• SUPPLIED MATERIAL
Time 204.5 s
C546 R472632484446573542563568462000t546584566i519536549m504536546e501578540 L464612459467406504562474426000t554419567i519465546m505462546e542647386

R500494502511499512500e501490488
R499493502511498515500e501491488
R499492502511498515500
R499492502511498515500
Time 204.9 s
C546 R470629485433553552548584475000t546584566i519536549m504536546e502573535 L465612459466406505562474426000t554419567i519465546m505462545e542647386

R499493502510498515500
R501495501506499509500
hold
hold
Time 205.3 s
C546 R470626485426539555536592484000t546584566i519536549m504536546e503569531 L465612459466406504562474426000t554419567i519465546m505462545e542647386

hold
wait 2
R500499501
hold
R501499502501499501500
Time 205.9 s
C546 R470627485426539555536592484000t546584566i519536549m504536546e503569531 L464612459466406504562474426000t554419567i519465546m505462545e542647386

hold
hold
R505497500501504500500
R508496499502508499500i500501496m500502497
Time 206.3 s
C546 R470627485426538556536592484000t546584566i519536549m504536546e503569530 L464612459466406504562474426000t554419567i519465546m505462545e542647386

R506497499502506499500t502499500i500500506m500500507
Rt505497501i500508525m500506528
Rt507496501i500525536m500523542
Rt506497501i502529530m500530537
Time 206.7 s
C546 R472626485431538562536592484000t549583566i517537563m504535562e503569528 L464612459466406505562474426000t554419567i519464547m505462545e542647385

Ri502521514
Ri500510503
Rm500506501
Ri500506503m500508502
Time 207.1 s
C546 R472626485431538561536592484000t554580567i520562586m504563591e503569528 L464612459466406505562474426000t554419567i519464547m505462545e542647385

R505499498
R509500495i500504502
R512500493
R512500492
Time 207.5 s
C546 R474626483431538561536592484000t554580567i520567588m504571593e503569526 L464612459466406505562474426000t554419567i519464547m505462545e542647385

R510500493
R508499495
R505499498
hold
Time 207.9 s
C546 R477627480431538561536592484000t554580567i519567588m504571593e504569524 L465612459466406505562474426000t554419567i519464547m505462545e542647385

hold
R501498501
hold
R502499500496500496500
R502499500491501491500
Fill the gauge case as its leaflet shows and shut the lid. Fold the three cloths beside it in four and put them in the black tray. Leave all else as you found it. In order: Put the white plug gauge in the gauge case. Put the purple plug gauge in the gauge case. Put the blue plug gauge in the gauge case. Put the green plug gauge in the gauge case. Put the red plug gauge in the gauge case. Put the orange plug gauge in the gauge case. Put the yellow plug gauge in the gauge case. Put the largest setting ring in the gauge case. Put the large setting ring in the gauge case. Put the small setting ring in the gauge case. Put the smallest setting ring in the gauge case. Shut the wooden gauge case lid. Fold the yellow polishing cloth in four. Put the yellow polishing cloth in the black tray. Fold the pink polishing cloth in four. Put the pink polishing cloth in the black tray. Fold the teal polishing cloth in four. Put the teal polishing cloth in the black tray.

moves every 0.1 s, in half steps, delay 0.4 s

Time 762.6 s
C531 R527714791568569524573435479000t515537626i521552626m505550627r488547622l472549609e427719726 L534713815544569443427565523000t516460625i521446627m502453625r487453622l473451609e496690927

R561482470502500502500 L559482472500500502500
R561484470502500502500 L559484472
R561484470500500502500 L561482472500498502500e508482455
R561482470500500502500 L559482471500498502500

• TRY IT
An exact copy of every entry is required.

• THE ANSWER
Time 204.5 s
C546 R472632484446573542563568462000t546584566i519536549m504536546e501578540 L464612459467406504562474426000t554419567i519465546m505462546e542647386

R500494502511499512500e501490488
R499493502511498515500e501491488
R499492502511498515500
R499492502511498515500
Time 204.9 s
C546 R470629485433553552548584475000t546584566i519536549m504536546e502573535 L465612459466406505562474426000t554419567i519465546m505462545e542647386

R499493502510498515500
R501495501506499509500
hold
hold
Time 205.3 s
C546 R470626485426539555536592484000t546584566i519536549m504536546e503569531 L465612459466406504562474426000t554419567i519465546m505462545e542647386

hold
wait 2
R500499501
hold
R501499502501499501500
Time 205.9 s
C546 R470627485426539555536592484000t546584566i519536549m504536546e503569531 L464612459466406504562474426000t554419567i519465546m505462545e542647386

hold
hold
R505497500501504500500
R508496499502508499500i500501496m500502497
Time 206.3 s
C546 R470627485426538556536592484000t546584566i519536549m504536546e503569530 L464612459466406504562474426000t554419567i519465546m505462545e542647386

R506497499502506499500t502499500i500500506m500500507
Rt505497501i500508525m500506528
Rt507496501i500525536m500523542
Rt506497501i502529530m500530537
Time 206.7 s
C546 R472626485431538562536592484000t549583566i517537563m504535562e503569528 L464612459466406505562474426000t554419567i519464547m505462545e542647385

Ri502521514
Ri500510503
Rm500506501
Ri500506503m500508502
Time 207.1 s
C546 R472626485431538561536592484000t554580567i520562586m504563591e503569528 L464612459466406505562474426000t554419567i519464547m505462545e542647385

R505499498
R509500495i500504502
R512500493
R512500492
Time 207.5 s
C546 R474626483431538561536592484000t554580567i520567588m504571593e503569526 L464612459466406505562474426000t554419567i519464547m505462545e542647385

R510500493
R508499495
R505499498
hold
Time 207.9 s
C546 R477627480431538561536592484000t554580567i519567588m504571593e504569524 L465612459466406505562474426000t554419567i519464547m505462545e542647385

hold
R501498501
hold
R502499500496500496500
R502499500491501491500
Fill the gauge case as its leaflet shows and shut the lid. Fold the three cloths beside it in four and put them in the black tray. Leave all else as you found it. In order: Put the white plug gauge in the gauge case. Put the purple plug gauge in the gauge case. Put the blue plug gauge in the gauge case. Put the green plug gauge in the gauge case. Put the red plug gauge in the gauge case. Put the orange plug gauge in the gauge case. Put the yellow plug gauge in the gauge case. Put the largest setting ring in the gauge case. Put the large setting ring in the gauge case. Put the small setting ring in the gauge case. Put the smallest setting ring in the gauge case. Shut the wooden gauge case lid. Fold the yellow polishing cloth in four. Put the yellow polishing cloth in the black tray. Fold the pink polishing cloth in four. Put the pink polishing cloth in the black tray. Fold the teal polishing cloth in four. Put the teal polishing cloth in the black tray.

moves every 0.1 s, in half steps, delay 0.4 s

Time 762.6 s
C531 R527714791568569524573435479000t515537626i521552626m505550627r488547622l472549609e427719726 L534713815544569443427565523000t516460625i521446627m502453625r487453622l473451609e496690927

R561482470502500502500 L559482472500500502500
R561484470502500502500 L559484472
R561484470500500502500 L561482472500498502500e508482455
R561482470500500502500 L559482471500498502500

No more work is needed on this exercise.